Rothman氏は「大事を行うには、小事を考えよ」と述べた。さらにアジャイル実施で使われている小さなチームベースのプロセスの多くは、より大きなプログラムでも同様にうまく作用すると述べた。機能やストーリーを一定間隔に動かすことは、プロジェクトのリスクに係る情報をより透過的に、より頻繁に伝達することを可能にする。1日もしくは2日以内で小さな成果を出しつつ2週間もしくはそれ以下の日数でのイテレーションを進めることは、チームが頻繁に仕事のフィードバックを受けることを可能にする。機能の納入を積み木と捉え測定することは、プログラム完成までの進捗をビジネスと技術の両方の観点から確認するのに有効だ。
Rothman氏が推奨するプログラムをマネージする一つの方法は、ローリングウェーブ計画、つまり短期計画を頻繁に検討し、これらの短いタイムフレームを約3ヶ月のより長い展望へ組み上げることである。毎月の内部成果物は四半期リリースの提供(あるいは生産段階のエリア)に役立つ。

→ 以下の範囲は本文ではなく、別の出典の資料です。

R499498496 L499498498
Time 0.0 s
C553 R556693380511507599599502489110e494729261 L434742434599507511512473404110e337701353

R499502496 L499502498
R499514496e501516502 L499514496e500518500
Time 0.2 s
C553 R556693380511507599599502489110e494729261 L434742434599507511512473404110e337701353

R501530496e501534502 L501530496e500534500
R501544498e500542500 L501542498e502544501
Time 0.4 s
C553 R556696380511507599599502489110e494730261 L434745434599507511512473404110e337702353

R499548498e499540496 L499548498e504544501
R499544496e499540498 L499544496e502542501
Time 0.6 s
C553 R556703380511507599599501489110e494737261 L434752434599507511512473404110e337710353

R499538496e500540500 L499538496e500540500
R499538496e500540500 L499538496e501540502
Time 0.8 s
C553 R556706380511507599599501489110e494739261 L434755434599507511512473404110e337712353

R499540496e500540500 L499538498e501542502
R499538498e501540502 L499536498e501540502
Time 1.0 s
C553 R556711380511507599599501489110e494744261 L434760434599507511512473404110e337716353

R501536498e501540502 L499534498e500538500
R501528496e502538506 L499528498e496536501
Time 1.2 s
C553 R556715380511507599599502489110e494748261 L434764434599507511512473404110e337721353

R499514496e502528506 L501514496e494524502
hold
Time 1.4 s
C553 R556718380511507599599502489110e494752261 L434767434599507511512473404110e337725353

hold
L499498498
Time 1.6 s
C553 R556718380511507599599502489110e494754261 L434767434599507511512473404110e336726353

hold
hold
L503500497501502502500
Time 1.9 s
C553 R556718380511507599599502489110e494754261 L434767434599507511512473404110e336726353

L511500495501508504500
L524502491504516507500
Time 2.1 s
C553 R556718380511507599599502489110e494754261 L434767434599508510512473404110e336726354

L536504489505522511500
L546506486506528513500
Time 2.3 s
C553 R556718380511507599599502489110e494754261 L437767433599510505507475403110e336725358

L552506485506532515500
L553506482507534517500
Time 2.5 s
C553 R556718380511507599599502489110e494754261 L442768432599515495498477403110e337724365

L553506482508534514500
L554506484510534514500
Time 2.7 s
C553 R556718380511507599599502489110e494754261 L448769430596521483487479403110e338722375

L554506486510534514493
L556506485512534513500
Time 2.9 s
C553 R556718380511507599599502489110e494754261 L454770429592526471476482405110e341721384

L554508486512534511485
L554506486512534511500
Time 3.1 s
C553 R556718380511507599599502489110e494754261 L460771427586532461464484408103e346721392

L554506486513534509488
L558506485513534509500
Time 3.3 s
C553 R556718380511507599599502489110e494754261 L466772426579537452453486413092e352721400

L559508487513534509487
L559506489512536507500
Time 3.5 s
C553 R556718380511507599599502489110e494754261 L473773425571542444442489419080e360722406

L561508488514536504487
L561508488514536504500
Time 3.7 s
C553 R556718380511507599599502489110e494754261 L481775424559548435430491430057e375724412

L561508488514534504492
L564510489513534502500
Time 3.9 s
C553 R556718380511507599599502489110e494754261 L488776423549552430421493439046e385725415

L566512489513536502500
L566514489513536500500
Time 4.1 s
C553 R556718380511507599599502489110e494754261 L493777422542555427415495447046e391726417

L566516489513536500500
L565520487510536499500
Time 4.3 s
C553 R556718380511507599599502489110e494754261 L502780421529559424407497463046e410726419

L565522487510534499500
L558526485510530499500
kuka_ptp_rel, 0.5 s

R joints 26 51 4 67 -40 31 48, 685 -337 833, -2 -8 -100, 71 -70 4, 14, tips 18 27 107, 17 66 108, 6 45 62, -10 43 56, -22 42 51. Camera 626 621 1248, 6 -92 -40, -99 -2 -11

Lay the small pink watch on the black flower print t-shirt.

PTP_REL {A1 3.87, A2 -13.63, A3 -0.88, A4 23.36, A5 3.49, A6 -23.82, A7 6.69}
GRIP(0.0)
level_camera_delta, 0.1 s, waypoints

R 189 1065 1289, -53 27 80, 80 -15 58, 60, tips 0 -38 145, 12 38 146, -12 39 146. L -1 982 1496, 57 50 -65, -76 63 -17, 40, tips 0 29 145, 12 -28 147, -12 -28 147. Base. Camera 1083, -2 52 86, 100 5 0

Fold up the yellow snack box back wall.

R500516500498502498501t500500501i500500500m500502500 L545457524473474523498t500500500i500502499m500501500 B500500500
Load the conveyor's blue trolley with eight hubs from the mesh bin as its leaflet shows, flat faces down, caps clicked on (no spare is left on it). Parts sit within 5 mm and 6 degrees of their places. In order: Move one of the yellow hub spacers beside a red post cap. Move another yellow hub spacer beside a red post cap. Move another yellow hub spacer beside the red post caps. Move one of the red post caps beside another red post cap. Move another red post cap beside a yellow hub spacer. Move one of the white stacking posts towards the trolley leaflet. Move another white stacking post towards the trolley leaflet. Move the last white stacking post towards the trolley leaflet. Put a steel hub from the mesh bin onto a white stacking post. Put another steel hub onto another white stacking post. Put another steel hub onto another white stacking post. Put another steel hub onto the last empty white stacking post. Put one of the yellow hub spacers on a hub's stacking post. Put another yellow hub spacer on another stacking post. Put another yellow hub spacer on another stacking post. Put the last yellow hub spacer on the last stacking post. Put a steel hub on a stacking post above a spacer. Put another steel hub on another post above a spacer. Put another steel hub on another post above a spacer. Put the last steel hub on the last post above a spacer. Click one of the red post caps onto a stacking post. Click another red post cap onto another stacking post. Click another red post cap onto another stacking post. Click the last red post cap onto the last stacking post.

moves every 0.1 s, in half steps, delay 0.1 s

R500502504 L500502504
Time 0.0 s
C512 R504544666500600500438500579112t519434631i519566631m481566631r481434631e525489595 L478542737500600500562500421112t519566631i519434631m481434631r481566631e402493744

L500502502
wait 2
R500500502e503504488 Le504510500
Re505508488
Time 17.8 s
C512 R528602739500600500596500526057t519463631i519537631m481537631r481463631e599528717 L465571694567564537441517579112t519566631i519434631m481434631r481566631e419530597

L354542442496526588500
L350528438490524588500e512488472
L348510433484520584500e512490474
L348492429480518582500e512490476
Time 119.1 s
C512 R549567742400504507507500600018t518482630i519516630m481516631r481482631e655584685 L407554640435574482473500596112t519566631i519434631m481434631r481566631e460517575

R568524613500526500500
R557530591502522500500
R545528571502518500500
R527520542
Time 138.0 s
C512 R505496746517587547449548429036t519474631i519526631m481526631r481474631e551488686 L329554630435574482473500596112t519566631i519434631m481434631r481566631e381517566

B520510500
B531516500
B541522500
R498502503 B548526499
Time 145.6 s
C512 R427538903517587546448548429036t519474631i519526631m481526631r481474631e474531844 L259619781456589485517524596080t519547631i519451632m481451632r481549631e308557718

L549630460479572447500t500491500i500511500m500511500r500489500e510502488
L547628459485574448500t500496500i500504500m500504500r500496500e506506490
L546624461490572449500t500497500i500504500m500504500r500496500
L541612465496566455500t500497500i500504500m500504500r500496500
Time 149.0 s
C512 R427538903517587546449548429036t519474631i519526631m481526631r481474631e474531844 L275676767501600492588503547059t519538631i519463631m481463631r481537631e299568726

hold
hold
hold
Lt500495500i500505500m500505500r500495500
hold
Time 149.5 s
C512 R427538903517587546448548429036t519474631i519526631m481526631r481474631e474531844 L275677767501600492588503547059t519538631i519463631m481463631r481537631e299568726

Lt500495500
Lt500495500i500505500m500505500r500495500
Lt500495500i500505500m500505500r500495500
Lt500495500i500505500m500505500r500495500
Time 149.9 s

それぞれの内部成果物から計画を更新することは、各々が変化と障害を認識し続けることにつながる。大きなプログラムでは、2つ3つのチームというよりも、相互依存性を管理する委員会のようなものがロードマップを計画することもある。
さらに、Rothman氏は流動的に設計を進化させる方法を推奨した。開発前の「最も責任が重い時期」に設計の草案を用意することは、動作する構造を特定することを試みるより有用であると言及した。ソフトウェアは頻繁に進化するので、Rothman氏はチームが設計の助言を受けることを推奨した。
プログラムをマネージする一環として、大きなプログラムを生み出すために2つの主なチーム、コアチームとテクニカルプログラムチームを作ることをRothman氏は推奨した。コアチームはプログラム(技術や人的リソース、法務、マーケティングなど)に影響を与える、会社の全てのエリアを横断する作業を調整するために編成される。このチームは組織を横断してプログラムがビジネス価値を持つように誘導する。テクニカルプログラムチームはリスクアセスメントや問題対処、組織の技術面での変革を見出すことを目的としている。このチームはプログラムアーキテクチャとソフトウェアプログラムマネジメント、プログラムプロダクトオーナーを代表する三者によって率いられることで効果を発揮する。
Rothman氏はプレゼンテーションの最後にいくつかのアドバイスを述べた。第一に、どの惰性がプログラムをブロックしているのか把握すること。第二に、実現可能なモメンタムを醸成すること。最後に、あらゆるプログラムの成功はコラボレーション(既にそこにあるスモールネットワークを使って、無駄のない明確なビジョンを保ったロードマップをもって進捗を誘導する)次第であること。